I groaned and exploded at Crane. “You’re trying to turn it on without even knowing what it is?”
“She said she got it from you and that it was our only shot. Where the hell have you been, Gupta?”
So Crane hadn’t sent Hanna to pick me up? She hadn’t been working with him all along?
There was too much to explain and not enough time. “Across the galaxy and back,” I said arrogantly. “We can’t activate Skyfall. We’re being set up—the vrag aren’t attacking us, and the weapon isn’t going to protect us.”
That didn’t have quite the effect I was hoping for.
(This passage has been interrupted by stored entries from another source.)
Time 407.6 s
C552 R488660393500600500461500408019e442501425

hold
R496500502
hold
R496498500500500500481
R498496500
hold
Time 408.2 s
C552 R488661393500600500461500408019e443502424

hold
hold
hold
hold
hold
The four-star narrowed her dark eyes at me, and Crane hardly seemed to have heard.
I waved a hand in front of his face. “Hello? I’m telling you to stop this! Pull the plug! This thing is a bomb that we can’t control, and it’s going to blow up in our faces!”
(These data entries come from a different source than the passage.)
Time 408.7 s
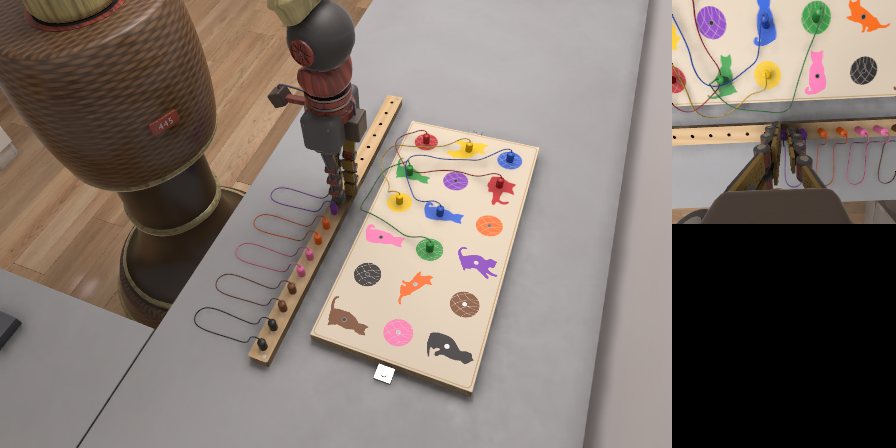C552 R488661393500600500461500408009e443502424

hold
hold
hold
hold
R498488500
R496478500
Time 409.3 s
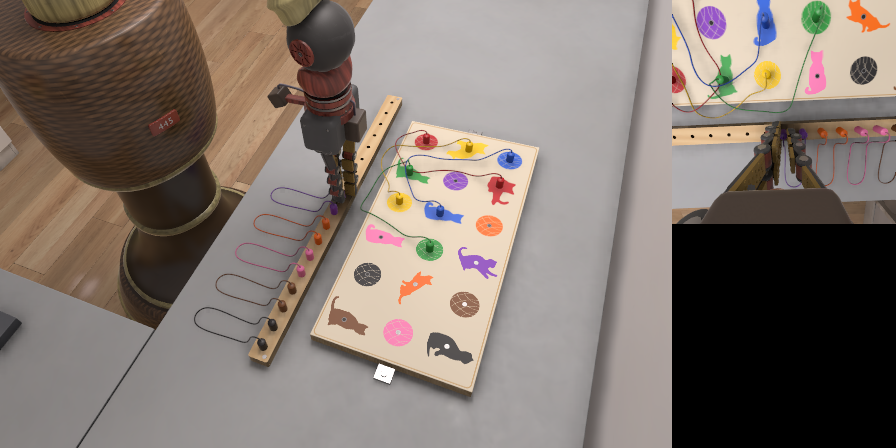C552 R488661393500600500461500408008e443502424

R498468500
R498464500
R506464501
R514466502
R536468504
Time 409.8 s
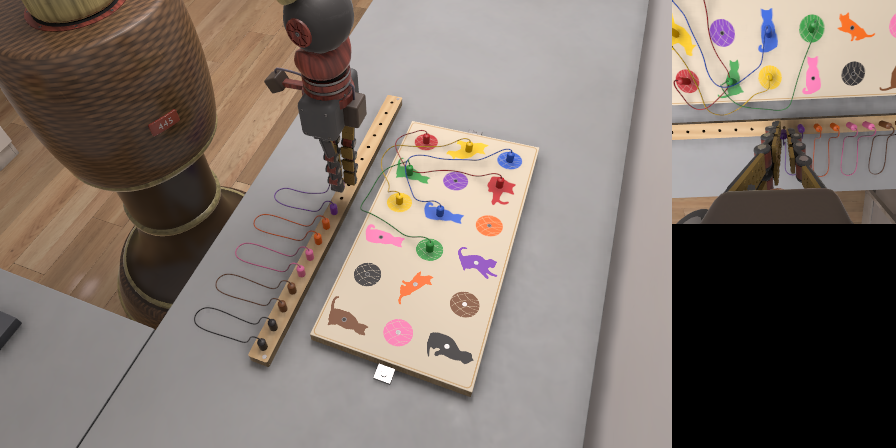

That seemed to register. The four-star barked at a soldier stationed nearby. “Taylor! What’s our threat status?”
He ran the short distance over to us. “The vrag ship is quiet, ma’am. We’ve been trying to trace the origin of the blast, but it’s odd—we’ve been watching the ship in orbit nonstop, and our sensors didn’t pick up any motion from it just before the blast.”
“See?” My breath was coming hard. Maybe I could convince them. Maybe this would actually work, and nobody would have to get hurt after all.
“Means nothing,” Crane said, dismissing me with a wave of his hand. “They could already be on the ground—they could have weapon capabilities that we don’t have the technology to detect.”
The soldier glanced nervously between the highest-ranking officer in the army and the old man. I couldn’t read his rank, but he seemed out of his depth here.
“Listen to me,” I said. “You have no idea what’s going on. You’re playing with things that are way beyond you.”